Le signal parti de Londres qui relance l’idée d’une Cour internationale, laquelle est en cours de gestation et sera constituée prochainement, ce signal a un effet dissuasif, car tout dictateur craint d’être jugé et invité à rendre compte des crimes qu’il a perpétrés. 
La démocratie est gagnante, sans nul doute, en cela et également les peuples. 
En conclusion, mettons de côté le camouflage: la mondialisation n’a qu’un visage unique. Et ce n’est pas le visage que nous tolérons, nous qui sommes imbus de civilisation. 
- II -
Les critiques produisent leur effet perturbateur au sein de la nouvelle alliance qui s’est formée en Allemagne, après la chute du chancelier Helmut Kohl et la victoire de Gerhard Schroeder. 
Le nouveau gouvernement allemand doit faire face à des courants intérieurs hostiles, quelques semaines après sa prise du pouvoir. Ces conflits ne sont pas fomentés par les “Verts” mais, également, par bien des membres du parti social démocrate, lesquels critiquent la politique suivie par le nouveau Cabinet. 
Heide Ruhl, secrétaire général, des Grünen a lancé le signal d’alarme, en annonçant que l’Etat ne peut être gouverné par un groupe chaotique; que le conseil de “l’alliance” dont le principal rôle consiste à régler les problèmes opposant les parties et les collaborateurs au sein du gouvernement, a tenu sa première réunion depuis quelques jours, après que la gauche eut pris les choses en main en Allemagne. Tout le monde craint les “Verts” qui agissent à partir d’une tradition de refus et une structure ne répondant pas aux devoirs et obligations du parti au pouvoir, les difficultés provenant de l’autre camp.

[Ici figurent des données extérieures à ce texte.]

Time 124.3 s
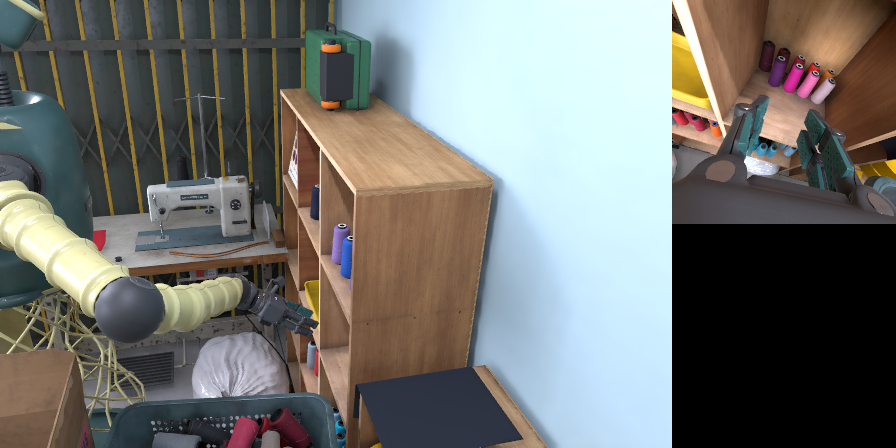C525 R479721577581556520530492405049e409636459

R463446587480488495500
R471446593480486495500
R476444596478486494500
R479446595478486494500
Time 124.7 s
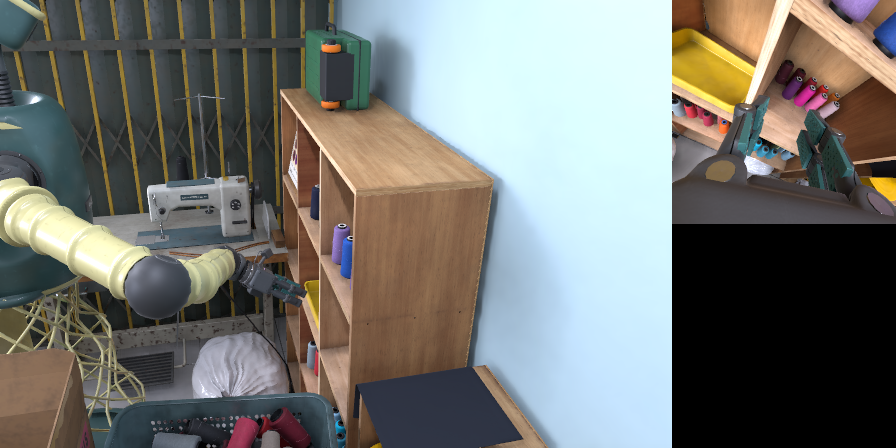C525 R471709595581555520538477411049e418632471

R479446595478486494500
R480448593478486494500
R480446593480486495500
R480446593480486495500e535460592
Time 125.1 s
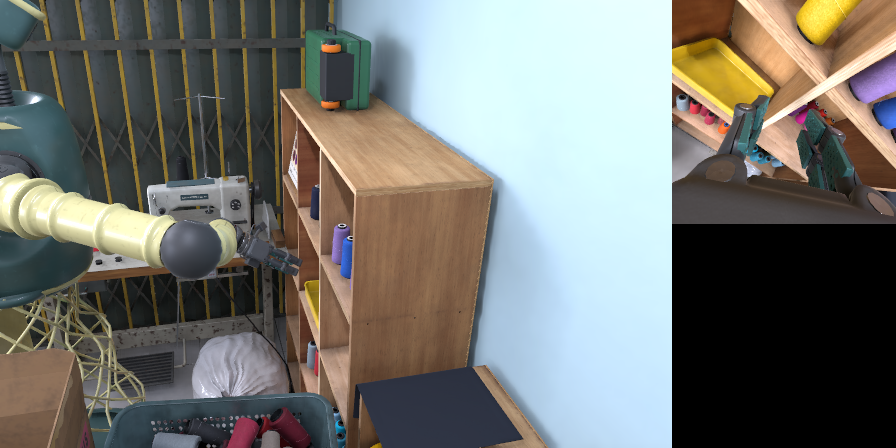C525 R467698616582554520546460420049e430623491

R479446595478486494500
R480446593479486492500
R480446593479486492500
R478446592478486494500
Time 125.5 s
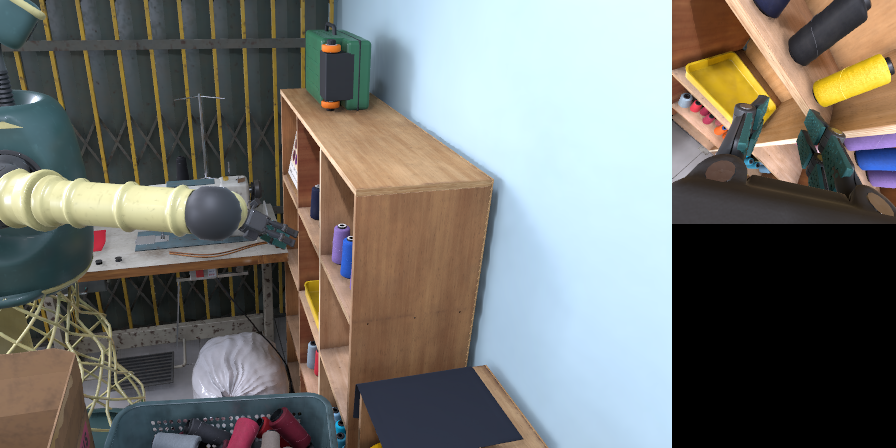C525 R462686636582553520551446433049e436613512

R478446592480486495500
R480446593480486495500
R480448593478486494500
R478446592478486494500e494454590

Le parti social démocrate (S.P.D.) et non les “Verts” a été la cause du faux départ. Ce parti ne représente pas une seule politique, mais plusieurs politiques, ce qui suscite des problèmes. 
Pendant que les “Verts” se stabilisent dans les sondages d’opinion, le parti socialiste perd, pour la première fois, depuis sa victoire le 27 septembre dernier. Un nouveau sondage d’opinion effectué par l’institut “Forsa”, a donné moins d’avantages aux socialistes qui se sont classés après le parti de l’Union chrétienne démocrate (C.D.U.). 
Ils ont obtenu 38% et l’Union démocrate chrétienne 39,%. Ainsi, les socio-démocrates restent divisés entre eux. Oskar Lafontaine, ministre gauchiste des Finances et Bodo Hombach, ministre à la chancellerie qui flirte avec les partisans des théories libérales, restent les plus actifs sur la scène politique. Contrairement à son homologue Tony Blair, chef du gouvernement britannique et leader du parti travailliste, le chancelier Schroeder n’a pas réussi à moderniser son parti avant d’accéder au pouvoir et jusqu’à ce jour. 
De ce fait, il paraît aux électeurs ayant soutenu Schroeder, qu’Oskar Lafontaine s’est imposé et s’est emparé de tout. 
En définitive, et en dépit des divergences éphémères, les électeurs restent persuadés que Gerhard Schroeder doit être leur chancelier. Selon les statistiques de l’institut “Forsa”, si les élections avaient lieu maintenant, les Allemands lui accorderaient leurs suffrages dans une proportion de 48%, alors que 24% choisiraient Wolfgang Schäuble, leader de l’Union démocrate-chrétienne.